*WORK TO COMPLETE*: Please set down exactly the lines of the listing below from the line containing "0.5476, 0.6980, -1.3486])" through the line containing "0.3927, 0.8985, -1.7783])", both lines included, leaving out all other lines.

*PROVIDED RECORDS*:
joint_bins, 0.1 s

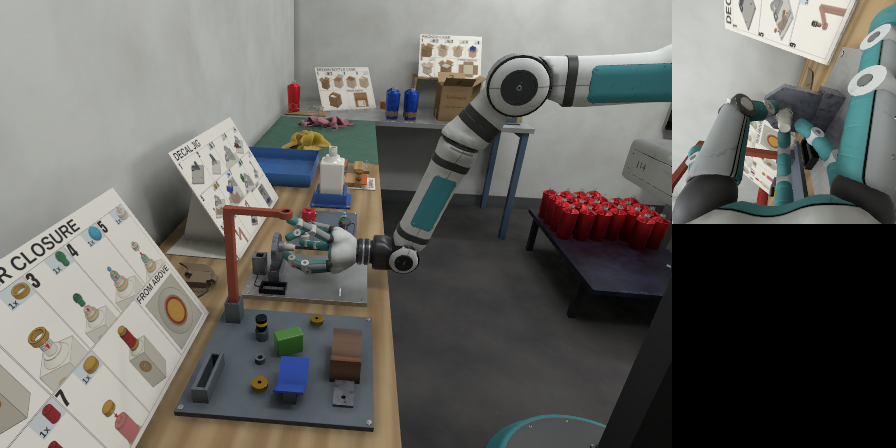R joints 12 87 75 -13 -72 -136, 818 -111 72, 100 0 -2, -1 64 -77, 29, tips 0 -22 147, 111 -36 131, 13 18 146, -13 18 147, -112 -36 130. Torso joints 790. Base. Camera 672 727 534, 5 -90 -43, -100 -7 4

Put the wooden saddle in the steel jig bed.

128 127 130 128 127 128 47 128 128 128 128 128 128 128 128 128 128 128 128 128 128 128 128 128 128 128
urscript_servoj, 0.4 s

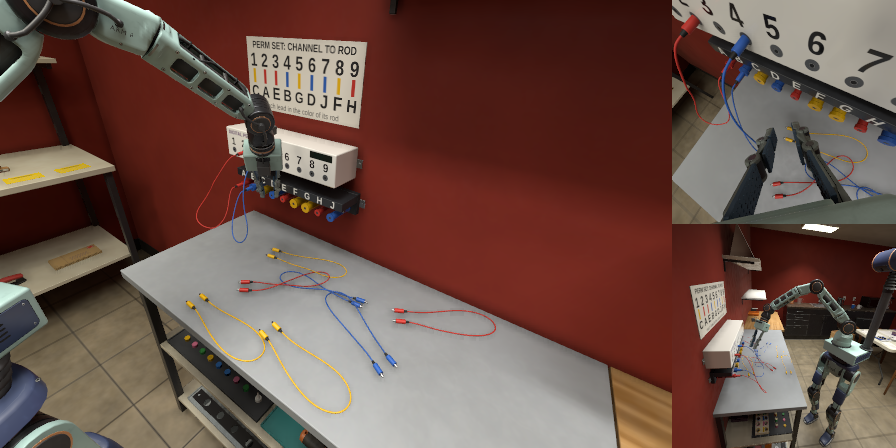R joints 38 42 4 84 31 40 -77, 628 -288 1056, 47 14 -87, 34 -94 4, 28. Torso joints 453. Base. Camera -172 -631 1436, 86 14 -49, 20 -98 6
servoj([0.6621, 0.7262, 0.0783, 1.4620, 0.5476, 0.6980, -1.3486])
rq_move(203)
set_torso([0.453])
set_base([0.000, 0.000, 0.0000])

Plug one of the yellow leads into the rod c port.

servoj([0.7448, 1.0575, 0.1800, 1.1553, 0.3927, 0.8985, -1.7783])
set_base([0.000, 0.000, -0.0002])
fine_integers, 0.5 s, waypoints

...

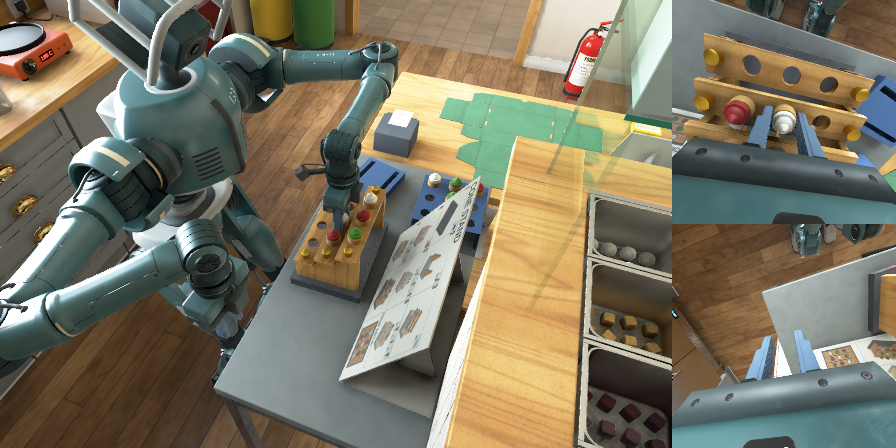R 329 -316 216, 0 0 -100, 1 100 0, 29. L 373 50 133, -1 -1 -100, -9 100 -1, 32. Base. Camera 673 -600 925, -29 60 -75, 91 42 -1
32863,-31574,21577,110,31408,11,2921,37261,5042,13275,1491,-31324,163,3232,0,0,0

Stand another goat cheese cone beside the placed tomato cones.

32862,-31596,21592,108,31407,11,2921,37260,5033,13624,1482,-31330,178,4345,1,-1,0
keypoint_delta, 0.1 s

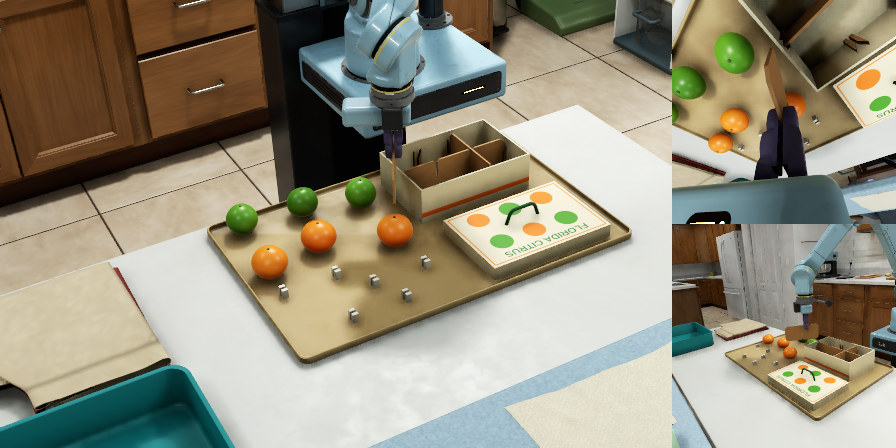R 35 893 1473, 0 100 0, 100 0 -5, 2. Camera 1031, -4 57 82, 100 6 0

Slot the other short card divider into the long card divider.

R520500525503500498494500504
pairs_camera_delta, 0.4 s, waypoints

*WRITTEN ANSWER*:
servoj([0.6621, 0.7262, 0.0783, 1.4620, 0.5476, 0.6980, -1.3486])
rq_move(203)
set_torso([0.453])
set_base([0.000, 0.000, 0.0000])

Plug one of the yellow leads into the rod c port.

servoj([0.7448, 1.0575, 0.1800, 1.1553, 0.3927, 0.8985, -1.7783])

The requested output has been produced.